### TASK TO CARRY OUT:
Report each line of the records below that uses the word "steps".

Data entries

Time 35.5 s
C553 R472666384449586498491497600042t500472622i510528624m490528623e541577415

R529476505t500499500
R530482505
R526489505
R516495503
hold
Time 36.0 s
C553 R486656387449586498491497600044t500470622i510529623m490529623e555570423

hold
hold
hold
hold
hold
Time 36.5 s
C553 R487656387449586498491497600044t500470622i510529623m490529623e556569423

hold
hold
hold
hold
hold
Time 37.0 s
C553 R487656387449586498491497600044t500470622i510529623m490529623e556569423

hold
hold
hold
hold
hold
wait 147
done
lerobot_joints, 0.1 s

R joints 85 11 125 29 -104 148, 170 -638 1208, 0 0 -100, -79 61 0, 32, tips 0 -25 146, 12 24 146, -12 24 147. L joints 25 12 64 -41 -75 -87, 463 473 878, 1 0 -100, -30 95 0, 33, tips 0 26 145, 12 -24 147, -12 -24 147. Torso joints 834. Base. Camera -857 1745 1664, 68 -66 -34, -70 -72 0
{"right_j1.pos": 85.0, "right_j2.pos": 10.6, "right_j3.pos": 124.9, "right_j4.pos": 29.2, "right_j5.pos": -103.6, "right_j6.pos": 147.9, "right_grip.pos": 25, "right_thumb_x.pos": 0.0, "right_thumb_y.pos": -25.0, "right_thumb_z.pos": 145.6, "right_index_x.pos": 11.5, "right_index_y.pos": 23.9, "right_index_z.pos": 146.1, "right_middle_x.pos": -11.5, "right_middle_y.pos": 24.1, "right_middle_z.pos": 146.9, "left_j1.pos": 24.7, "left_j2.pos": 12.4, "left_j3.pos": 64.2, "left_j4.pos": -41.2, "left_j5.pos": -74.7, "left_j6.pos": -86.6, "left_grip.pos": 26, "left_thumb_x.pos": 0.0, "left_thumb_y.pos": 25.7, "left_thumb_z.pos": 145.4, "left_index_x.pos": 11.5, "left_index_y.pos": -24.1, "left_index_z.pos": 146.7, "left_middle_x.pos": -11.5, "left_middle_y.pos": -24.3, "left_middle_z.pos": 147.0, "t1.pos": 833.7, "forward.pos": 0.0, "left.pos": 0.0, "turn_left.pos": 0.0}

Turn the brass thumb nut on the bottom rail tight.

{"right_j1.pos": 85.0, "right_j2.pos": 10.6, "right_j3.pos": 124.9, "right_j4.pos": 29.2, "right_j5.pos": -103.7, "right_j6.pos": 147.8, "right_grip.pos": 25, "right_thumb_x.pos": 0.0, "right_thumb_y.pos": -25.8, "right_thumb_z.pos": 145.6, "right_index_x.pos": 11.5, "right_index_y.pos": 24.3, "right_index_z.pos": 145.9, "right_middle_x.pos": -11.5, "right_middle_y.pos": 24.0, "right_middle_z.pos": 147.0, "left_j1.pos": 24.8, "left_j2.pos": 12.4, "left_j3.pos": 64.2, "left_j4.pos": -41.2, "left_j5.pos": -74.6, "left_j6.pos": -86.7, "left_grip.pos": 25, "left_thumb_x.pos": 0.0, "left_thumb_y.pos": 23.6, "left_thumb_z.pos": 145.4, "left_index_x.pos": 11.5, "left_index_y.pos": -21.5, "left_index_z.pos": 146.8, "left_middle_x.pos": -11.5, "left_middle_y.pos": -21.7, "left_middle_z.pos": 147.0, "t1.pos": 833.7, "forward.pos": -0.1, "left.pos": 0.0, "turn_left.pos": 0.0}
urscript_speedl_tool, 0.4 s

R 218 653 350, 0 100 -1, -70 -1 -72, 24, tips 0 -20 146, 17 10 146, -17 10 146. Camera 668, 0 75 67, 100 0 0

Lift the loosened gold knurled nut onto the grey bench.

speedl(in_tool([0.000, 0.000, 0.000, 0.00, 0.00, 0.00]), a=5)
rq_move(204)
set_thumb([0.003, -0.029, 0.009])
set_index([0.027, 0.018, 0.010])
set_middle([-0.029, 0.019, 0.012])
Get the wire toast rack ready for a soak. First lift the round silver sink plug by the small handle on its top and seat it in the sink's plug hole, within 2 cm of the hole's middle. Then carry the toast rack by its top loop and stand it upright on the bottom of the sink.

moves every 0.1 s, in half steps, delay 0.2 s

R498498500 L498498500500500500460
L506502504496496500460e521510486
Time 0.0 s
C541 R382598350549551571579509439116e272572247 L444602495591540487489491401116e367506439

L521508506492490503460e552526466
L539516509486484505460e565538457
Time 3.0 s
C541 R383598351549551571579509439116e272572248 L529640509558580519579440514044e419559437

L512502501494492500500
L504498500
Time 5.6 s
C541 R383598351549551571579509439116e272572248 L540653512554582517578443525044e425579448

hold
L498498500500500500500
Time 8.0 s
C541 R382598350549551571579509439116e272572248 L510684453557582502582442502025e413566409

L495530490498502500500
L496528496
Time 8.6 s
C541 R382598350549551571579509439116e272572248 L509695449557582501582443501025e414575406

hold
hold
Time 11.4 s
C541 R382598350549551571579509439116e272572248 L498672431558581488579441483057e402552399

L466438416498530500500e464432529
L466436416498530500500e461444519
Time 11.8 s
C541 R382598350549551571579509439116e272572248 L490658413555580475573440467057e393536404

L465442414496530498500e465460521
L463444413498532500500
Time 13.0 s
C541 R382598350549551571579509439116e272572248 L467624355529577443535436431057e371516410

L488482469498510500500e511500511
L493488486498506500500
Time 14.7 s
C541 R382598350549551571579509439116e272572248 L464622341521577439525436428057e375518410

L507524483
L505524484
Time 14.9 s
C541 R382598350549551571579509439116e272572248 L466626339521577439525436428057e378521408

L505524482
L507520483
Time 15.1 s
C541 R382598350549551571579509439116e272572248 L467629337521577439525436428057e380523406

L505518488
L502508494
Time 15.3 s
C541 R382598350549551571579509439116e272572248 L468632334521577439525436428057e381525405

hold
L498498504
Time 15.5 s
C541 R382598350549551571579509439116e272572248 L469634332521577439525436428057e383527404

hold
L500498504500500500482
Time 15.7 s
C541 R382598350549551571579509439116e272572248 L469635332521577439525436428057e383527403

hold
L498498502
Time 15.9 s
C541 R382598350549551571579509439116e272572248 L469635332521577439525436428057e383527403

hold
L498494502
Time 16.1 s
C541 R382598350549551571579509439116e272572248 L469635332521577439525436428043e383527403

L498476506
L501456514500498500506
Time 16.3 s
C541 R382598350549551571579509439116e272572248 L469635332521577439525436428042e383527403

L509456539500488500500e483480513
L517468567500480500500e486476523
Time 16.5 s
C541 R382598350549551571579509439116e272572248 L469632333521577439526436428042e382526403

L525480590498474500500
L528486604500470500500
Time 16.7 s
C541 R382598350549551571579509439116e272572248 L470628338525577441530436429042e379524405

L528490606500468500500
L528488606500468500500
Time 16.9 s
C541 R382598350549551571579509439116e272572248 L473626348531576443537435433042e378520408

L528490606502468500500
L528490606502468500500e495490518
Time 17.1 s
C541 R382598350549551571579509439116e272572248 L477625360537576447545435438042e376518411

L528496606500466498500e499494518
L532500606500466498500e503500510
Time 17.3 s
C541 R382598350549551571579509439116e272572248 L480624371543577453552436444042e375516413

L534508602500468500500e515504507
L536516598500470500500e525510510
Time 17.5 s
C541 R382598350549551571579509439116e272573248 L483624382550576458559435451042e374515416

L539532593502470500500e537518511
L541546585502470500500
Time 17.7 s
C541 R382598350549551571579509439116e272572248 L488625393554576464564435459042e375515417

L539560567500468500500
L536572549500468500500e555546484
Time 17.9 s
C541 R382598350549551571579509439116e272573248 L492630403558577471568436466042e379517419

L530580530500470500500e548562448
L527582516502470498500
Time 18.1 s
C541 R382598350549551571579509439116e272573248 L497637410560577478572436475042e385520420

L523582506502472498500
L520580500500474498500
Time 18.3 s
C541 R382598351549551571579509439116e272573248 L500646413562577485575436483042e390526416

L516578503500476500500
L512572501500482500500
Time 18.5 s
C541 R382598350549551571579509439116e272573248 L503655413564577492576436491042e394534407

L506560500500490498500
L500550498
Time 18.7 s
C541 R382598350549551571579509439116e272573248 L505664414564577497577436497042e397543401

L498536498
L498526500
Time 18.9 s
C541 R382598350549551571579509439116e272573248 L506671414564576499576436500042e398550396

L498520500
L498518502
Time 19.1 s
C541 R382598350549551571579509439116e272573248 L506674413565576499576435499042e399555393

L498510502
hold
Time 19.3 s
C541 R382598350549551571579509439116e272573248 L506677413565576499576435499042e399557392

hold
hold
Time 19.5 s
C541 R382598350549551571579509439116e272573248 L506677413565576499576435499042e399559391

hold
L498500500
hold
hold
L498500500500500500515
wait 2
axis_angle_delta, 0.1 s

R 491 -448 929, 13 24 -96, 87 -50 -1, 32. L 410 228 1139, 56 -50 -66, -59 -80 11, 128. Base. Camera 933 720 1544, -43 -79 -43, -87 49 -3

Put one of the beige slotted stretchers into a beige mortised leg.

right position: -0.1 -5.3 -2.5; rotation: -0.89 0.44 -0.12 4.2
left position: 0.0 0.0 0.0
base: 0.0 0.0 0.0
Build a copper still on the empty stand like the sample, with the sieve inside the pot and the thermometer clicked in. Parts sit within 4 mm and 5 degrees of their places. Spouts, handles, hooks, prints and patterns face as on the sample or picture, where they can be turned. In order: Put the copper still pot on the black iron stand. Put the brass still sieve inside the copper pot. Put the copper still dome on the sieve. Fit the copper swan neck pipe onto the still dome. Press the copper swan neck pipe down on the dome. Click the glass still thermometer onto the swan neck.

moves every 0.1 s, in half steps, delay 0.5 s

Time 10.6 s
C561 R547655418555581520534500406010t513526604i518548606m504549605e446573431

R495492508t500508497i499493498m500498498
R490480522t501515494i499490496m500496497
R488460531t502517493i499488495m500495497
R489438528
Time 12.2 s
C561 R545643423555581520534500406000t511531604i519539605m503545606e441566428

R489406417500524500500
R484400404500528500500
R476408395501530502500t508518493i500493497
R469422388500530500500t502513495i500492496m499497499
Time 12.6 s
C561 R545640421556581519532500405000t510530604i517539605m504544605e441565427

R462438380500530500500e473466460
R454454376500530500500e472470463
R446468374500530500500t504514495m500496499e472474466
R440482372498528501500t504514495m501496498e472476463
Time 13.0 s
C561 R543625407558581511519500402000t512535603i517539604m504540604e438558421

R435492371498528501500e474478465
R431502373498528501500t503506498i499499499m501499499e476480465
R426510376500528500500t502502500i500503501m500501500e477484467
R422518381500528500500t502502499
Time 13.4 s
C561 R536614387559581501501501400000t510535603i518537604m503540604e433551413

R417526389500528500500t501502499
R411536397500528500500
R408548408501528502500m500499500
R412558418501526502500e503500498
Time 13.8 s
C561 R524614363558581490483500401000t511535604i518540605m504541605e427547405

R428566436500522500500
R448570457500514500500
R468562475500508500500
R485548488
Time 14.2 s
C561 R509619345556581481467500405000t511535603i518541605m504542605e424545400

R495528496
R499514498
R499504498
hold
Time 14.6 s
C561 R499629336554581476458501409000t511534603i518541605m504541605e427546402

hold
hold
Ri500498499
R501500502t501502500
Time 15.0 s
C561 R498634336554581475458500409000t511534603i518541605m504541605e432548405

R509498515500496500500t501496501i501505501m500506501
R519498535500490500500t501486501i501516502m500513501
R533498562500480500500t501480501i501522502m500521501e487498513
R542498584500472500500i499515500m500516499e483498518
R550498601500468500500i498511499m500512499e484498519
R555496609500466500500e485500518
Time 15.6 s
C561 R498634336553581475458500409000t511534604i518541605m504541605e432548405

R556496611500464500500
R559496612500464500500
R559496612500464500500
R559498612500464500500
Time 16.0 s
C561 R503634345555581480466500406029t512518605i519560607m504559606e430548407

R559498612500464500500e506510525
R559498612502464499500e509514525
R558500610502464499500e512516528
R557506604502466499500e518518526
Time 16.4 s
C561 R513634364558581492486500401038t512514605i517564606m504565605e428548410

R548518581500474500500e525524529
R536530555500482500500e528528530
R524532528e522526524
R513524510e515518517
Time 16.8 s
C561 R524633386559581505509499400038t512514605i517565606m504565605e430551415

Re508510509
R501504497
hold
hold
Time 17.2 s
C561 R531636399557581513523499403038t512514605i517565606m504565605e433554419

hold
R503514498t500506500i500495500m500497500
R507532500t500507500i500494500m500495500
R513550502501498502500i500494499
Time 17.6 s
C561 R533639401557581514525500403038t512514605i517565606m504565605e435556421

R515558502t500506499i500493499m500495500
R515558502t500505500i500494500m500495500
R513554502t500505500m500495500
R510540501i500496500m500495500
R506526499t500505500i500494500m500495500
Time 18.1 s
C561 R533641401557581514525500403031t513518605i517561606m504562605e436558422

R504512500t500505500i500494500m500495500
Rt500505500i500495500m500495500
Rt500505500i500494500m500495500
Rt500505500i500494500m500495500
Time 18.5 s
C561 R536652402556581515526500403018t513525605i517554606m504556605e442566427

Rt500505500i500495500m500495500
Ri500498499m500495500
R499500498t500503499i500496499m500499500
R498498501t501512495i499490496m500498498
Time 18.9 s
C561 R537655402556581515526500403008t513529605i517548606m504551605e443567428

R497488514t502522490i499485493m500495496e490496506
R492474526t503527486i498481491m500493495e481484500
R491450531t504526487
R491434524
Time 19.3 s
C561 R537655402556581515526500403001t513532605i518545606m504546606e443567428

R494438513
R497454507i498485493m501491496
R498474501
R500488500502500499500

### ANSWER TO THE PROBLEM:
moves every 0.1 s, in half steps, delay 0.2 s
moves every 0.1 s, in half steps, delay 0.5 s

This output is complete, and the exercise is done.